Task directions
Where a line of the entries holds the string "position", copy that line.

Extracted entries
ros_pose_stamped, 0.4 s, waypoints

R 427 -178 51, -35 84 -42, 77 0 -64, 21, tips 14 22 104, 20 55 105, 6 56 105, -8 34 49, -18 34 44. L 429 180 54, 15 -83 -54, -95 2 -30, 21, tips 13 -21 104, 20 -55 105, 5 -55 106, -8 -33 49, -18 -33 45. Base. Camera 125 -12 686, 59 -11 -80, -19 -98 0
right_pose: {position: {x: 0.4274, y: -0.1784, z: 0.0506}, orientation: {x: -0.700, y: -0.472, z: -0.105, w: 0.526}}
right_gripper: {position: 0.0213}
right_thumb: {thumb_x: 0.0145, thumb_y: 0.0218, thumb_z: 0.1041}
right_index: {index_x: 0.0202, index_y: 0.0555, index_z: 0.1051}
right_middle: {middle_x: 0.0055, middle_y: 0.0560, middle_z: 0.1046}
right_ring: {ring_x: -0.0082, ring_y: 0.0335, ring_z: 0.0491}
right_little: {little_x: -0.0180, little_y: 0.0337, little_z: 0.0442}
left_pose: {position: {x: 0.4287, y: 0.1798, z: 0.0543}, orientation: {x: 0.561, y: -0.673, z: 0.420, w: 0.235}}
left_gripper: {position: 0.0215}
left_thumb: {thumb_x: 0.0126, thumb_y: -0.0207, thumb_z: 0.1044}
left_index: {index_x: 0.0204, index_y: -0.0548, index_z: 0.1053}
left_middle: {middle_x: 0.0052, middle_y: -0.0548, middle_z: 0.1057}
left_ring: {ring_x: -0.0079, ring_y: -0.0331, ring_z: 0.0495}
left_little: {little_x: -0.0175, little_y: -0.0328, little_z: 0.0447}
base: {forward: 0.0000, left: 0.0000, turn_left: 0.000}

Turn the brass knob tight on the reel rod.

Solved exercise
right_pose: {position: {x: 0.4274, y: -0.1784, z: 0.0506}, orientation: {x: -0.700, y: -0.472, z: -0.105, w: 0.526}}
right_gripper: {position: 0.0213}
left_pose: {position: {x: 0.4287, y: 0.1798, z: 0.0543}, orientation: {x: 0.561, y: -0.673, z: 0.420, w: 0.235}}
left_gripper: {position: 0.0215}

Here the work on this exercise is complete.